24 de mar. de 2015 - Por bruno

Foto: Divulgação
O envolvimento de empreiteiras na Operação Lavajato poderá respingar na concorrência pública para coleta de lixo de Natal. Com base em informações obtidas pela Polícia Federal no rumoroso caso de corrupção envolvendo empreiteiras, ex-diretores da Petrobras e representantes e operadores de partidos políticos, o Ministério Público Estadual passou a desconfiar da montagem de um cartel. OMP pediu, em agravo de instrumento, que o Tribunal de Justiça anule a decisão, adotada em primeira instância, que manteve a milionária concorrência pública promovida pela Urbana.
A suspeita principal é de que a contratação da Vital Engenharia, subsidiária da Queiroz Galvão, uma das empreiteiras implicadas na Operação Lavajato, passou a operar em Natal em razão da montagem de esquema de cartel. Diretores das duas empresas estão presos desde novembro na carceragem da Polícia Federal em Curitiba (PR). Reportagem do portal no ar informa que os depoimentos de Othon Zanoide de Morais Filho, da Vital Engenharia, e Ildefonso Colares, da Queiroz Galvão, ambos presos pela PF, confirmam a existência de cartel.
A Vital Engenharia, uma das vencedoras da licitação do lixo em Natal foi convidada pelo prefeito Carlos Eduardo Alves, no início de 2013, para assumir os serviços de coleta de lixo da capital. Antes disso, segundo a base de dados da Justiça Eleitoral, a Queiroz Galvão doou 1 milhão 900 mil reais ao PDT, partido do prefeito natalense. Um dos depósitos foi feito no dia 27 de setembro de 2012, no valor de 1 milhão de reais. No dia seguinte, o diretório nacional do PDT repassou 400 mil reais à campanha de Carlos Eduardo.
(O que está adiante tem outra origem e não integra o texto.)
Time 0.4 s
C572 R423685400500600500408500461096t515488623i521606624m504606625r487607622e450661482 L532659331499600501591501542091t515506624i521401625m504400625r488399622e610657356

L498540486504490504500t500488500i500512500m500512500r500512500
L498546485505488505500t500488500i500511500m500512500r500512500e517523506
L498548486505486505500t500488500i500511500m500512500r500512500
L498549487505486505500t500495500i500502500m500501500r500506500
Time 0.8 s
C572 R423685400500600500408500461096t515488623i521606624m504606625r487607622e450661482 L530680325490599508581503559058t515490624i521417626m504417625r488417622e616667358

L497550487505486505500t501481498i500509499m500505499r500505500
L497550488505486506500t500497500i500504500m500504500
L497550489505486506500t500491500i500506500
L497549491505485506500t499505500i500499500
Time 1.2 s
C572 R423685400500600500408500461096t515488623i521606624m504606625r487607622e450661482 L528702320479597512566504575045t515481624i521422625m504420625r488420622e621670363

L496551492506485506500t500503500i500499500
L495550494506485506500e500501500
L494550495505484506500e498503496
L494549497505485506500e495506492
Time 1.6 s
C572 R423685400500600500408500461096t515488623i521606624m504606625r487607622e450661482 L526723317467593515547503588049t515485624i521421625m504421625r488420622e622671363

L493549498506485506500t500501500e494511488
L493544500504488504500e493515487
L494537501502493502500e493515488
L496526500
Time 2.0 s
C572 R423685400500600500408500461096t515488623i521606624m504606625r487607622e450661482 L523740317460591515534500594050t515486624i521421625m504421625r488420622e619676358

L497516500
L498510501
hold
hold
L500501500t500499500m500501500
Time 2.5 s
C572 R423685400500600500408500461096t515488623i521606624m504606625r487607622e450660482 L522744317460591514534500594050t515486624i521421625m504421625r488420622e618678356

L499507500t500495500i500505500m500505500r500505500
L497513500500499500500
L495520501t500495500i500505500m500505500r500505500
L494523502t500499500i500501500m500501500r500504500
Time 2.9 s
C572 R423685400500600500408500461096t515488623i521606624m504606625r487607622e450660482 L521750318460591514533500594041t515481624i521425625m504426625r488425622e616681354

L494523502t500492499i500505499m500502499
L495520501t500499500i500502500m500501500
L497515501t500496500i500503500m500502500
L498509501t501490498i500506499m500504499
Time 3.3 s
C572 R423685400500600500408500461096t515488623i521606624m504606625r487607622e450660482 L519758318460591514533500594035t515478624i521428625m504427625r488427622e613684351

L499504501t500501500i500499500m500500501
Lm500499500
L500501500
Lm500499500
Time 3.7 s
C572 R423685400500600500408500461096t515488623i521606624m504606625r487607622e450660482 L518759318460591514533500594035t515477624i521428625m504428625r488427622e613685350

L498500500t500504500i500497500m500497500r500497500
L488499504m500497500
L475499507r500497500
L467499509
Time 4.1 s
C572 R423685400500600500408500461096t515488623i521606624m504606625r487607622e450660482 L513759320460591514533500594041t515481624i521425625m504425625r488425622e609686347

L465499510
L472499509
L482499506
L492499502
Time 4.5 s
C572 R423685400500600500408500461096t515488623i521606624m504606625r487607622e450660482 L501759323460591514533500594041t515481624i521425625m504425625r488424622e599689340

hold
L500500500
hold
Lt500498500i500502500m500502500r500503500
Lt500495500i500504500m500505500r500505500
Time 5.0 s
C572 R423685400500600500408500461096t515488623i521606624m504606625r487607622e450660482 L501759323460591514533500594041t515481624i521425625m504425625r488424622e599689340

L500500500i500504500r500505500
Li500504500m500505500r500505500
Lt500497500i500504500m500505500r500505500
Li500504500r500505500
A polêmica licitação pública realizada pela Urbana contou somente com duas empresas, a Vital Engenharia e a Marquise. O Tribunal de Contas do Estado chegou a paralisar a concorrência para investigar indícios de superfaturamento e combinação de valores entre as licitantes.
Com o agravo de instrumento interposto pelo Ministério Público, caberá ao desembargador João Batista Rebouças a decisão de acatar ou mão os argumentos que colocam a licitação sob suspeita. Os contratos com a Vital Engenharia e a Marquise estão em vigor desde março do ano passado.